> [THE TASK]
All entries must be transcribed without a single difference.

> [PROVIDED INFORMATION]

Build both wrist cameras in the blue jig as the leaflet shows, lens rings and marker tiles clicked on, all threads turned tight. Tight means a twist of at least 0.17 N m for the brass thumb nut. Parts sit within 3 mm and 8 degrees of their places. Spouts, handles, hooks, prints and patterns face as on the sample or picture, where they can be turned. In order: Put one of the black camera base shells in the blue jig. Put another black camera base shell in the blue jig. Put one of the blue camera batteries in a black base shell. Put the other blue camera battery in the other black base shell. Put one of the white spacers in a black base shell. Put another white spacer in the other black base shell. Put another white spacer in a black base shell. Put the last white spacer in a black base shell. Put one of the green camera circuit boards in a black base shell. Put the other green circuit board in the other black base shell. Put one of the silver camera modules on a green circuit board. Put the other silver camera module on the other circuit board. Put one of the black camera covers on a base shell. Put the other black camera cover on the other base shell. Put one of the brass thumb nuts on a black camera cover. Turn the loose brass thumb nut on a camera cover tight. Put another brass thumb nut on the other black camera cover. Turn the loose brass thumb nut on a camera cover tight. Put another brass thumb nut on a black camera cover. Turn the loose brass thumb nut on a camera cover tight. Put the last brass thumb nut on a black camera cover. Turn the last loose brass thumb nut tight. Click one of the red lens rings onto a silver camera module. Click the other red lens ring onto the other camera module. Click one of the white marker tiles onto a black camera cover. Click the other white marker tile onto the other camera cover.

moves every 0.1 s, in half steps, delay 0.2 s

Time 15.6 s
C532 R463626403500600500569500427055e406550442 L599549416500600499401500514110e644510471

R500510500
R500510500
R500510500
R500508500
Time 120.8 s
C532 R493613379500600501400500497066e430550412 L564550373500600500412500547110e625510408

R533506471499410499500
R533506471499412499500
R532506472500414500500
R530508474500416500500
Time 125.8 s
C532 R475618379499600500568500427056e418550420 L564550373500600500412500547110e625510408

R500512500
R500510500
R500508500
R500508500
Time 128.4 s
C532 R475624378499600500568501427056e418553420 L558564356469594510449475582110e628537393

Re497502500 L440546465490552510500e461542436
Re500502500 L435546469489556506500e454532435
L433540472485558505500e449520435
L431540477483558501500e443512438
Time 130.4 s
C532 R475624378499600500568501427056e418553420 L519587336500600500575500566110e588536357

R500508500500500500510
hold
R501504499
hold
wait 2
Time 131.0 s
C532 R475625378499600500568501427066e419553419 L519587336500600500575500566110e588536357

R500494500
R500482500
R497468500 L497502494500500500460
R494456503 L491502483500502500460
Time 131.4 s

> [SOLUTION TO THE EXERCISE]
Build both wrist cameras in the blue jig as the leaflet shows, lens rings and marker tiles clicked on, all threads turned tight. Tight means a twist of at least 0.17 N m for the brass thumb nut. Parts sit within 3 mm and 8 degrees of their places. Spouts, handles, hooks, prints and patterns face as on the sample or picture, where they can be turned. In order: Put one of the black camera base shells in the blue jig. Put another black camera base shell in the blue jig. Put one of the blue camera batteries in a black base shell. Put the other blue camera battery in the other black base shell. Put one of the white spacers in a black base shell. Put another white spacer in the other black base shell. Put another white spacer in a black base shell. Put the last white spacer in a black base shell. Put one of the green camera circuit boards in a black base shell. Put the other green circuit board in the other black base shell. Put one of the silver camera modules on a green circuit board. Put the other silver camera module on the other circuit board. Put one of the black camera covers on a base shell. Put the other black camera cover on the other base shell. Put one of the brass thumb nuts on a black camera cover. Turn the loose brass thumb nut on a camera cover tight. Put another brass thumb nut on the other black camera cover. Turn the loose brass thumb nut on a camera cover tight. Put another brass thumb nut on a black camera cover. Turn the loose brass thumb nut on a camera cover tight. Put the last brass thumb nut on a black camera cover. Turn the last loose brass thumb nut tight. Click one of the red lens rings onto a silver camera module. Click the other red lens ring onto the other camera module. Click one of the white marker tiles onto a black camera cover. Click the other white marker tile onto the other camera cover.

moves every 0.1 s, in half steps, delay 0.2 s

Time 15.6 s
C532 R463626403500600500569500427055e406550442 L599549416500600499401500514110e644510471

R500510500
R500510500
R500510500
R500508500
Time 120.8 s
C532 R493613379500600501400500497066e430550412 L564550373500600500412500547110e625510408

R533506471499410499500
R533506471499412499500
R532506472500414500500
R530508474500416500500
Time 125.8 s
C532 R475618379499600500568500427056e418550420 L564550373500600500412500547110e625510408

R500512500
R500510500
R500508500
R500508500
Time 128.4 s
C532 R475624378499600500568501427056e418553420 L558564356469594510449475582110e628537393

Re497502500 L440546465490552510500e461542436
Re500502500 L435546469489556506500e454532435
L433540472485558505500e449520435
L431540477483558501500e443512438
Time 130.4 s
C532 R475624378499600500568501427056e418553420 L519587336500600500575500566110e588536357

R500508500500500500510
hold
R501504499
hold
wait 2
Time 131.0 s
C532 R475625378499600500568501427066e419553419 L519587336500600500575500566110e588536357

R500494500
R500482500
R497468500 L497502494500500500460
R494456503 L491502483500502500460
Time 131.4 s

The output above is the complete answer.